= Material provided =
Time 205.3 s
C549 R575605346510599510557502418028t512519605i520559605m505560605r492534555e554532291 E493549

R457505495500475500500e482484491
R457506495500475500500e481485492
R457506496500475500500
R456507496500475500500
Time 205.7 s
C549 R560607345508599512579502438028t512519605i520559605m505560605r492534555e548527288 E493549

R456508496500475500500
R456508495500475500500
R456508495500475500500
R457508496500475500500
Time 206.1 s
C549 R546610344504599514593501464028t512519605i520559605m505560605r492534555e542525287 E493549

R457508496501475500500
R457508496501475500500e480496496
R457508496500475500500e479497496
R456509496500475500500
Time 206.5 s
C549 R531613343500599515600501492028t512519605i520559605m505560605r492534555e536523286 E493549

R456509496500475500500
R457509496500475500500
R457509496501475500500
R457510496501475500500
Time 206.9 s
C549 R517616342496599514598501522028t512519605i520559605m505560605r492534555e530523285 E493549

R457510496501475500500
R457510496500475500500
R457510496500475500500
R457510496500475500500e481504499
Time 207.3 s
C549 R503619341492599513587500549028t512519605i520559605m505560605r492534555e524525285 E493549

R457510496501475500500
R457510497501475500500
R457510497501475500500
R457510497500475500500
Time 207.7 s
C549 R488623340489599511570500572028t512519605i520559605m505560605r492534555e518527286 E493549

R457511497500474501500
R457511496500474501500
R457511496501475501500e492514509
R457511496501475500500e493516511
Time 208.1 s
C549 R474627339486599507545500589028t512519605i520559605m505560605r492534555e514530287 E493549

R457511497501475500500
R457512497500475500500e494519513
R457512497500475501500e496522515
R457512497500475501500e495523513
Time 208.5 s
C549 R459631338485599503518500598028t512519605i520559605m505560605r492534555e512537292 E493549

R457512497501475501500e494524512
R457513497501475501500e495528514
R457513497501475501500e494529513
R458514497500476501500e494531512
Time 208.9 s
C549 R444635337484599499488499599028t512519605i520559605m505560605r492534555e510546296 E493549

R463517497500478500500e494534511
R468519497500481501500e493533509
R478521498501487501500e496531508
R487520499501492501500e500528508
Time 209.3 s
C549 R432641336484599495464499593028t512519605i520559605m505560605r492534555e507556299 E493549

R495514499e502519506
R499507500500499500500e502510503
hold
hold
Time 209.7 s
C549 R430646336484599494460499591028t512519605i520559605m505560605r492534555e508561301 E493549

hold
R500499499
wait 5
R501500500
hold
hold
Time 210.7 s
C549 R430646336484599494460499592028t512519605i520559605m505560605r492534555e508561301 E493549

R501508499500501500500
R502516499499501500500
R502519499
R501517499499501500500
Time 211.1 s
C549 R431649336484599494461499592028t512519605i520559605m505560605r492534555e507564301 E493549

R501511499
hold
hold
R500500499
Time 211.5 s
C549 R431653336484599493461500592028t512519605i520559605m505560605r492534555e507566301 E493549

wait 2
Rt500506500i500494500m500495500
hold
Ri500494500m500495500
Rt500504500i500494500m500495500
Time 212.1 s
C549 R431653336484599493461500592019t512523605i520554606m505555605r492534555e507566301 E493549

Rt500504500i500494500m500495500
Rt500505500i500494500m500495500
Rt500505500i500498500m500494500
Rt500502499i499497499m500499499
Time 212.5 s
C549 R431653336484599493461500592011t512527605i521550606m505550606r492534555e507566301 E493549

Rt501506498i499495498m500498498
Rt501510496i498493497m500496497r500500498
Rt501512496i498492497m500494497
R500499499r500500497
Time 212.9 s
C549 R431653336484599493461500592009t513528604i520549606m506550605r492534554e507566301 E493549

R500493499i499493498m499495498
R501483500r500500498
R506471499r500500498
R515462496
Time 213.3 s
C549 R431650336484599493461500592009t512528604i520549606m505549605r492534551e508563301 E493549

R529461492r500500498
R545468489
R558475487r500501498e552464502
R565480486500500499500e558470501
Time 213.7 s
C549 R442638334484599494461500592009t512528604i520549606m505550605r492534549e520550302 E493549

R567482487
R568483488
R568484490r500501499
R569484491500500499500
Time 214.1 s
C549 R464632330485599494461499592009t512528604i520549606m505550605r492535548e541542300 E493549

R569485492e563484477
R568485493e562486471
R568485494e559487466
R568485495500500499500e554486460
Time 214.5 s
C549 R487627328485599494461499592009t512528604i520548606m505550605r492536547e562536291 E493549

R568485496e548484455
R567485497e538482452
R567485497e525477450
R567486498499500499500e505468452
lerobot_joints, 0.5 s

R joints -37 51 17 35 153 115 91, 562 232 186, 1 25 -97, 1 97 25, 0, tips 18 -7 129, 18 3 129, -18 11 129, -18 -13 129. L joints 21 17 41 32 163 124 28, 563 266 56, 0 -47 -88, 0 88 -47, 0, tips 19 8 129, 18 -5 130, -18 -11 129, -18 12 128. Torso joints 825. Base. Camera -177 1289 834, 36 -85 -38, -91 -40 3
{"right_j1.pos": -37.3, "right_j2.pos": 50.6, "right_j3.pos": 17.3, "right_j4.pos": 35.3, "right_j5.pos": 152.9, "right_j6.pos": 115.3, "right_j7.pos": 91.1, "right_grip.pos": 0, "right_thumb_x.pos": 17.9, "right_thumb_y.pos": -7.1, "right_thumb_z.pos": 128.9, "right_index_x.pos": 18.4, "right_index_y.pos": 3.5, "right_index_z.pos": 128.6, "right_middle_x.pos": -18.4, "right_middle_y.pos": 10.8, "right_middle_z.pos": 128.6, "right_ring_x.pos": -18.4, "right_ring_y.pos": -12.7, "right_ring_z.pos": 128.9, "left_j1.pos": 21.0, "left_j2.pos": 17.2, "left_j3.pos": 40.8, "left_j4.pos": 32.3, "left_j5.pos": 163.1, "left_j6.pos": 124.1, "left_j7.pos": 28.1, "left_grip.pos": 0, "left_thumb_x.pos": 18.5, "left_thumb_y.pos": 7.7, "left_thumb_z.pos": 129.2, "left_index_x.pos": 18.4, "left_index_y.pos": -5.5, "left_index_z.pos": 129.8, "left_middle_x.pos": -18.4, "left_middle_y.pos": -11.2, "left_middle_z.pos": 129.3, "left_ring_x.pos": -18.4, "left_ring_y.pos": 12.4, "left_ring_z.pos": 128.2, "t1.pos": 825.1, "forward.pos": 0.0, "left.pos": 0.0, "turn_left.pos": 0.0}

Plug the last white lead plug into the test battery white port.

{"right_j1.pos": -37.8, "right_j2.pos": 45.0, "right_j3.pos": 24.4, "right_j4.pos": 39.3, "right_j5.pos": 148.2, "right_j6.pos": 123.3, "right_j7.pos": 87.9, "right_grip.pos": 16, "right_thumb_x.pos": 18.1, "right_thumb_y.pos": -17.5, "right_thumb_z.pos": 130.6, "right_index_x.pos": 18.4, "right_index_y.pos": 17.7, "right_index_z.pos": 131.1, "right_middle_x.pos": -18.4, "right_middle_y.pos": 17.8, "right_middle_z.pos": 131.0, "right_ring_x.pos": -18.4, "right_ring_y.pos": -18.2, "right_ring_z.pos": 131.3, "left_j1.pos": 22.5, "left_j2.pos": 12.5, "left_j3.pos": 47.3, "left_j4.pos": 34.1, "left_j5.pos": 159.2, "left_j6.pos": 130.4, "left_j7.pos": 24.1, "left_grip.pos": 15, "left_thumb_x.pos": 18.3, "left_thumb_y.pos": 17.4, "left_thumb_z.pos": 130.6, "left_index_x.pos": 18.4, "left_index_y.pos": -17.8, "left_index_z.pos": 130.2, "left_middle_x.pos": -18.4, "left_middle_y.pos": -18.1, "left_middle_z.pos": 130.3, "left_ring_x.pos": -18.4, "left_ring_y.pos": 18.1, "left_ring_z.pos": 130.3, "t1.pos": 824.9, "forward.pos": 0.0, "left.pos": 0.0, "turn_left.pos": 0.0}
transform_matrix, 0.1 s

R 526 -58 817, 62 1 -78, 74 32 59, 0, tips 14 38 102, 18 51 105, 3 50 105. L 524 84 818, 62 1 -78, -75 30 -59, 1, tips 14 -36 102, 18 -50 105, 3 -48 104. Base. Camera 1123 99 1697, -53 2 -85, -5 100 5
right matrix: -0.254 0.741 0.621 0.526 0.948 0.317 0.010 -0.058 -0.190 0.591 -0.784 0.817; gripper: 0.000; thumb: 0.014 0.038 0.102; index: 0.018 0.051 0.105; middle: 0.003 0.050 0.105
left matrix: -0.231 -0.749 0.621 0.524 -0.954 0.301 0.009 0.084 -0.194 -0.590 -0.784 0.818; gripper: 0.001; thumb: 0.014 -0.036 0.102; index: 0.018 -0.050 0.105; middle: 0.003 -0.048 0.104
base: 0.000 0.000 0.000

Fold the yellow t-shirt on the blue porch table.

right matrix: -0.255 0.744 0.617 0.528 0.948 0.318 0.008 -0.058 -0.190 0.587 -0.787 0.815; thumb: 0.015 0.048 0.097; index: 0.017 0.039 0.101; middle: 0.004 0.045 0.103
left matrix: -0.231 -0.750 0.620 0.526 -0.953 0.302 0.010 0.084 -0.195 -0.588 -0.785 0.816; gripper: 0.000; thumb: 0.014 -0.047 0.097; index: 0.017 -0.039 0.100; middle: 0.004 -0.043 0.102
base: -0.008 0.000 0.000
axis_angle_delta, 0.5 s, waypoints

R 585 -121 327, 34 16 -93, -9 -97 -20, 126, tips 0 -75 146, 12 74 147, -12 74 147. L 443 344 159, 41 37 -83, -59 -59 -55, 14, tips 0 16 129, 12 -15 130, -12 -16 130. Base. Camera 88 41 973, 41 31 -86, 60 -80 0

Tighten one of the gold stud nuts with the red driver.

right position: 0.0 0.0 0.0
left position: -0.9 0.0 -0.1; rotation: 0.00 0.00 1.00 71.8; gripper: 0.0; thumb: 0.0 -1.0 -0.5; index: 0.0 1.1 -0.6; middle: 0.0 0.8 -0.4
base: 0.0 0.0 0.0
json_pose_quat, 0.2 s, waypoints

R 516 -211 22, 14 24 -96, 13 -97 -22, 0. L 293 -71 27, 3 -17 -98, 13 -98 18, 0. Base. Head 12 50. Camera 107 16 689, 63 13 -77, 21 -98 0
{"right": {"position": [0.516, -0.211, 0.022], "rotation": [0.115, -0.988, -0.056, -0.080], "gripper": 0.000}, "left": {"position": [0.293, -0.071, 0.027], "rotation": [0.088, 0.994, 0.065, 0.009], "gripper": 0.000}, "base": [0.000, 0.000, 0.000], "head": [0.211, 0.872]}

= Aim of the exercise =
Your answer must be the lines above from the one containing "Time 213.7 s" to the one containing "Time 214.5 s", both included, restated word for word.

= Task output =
Time 213.7 s
C549 R442638334484599494461500592009t512528604i520549606m505550605r492534549e520550302 E493549

R567482487
R568483488
R568484490r500501499
R569484491500500499500
Time 214.1 s
C549 R464632330485599494461499592009t512528604i520549606m505550605r492535548e541542300 E493549

R569485492e563484477
R568485493e562486471
R568485494e559487466
R568485495500500499500e554486460
Time 214.5 s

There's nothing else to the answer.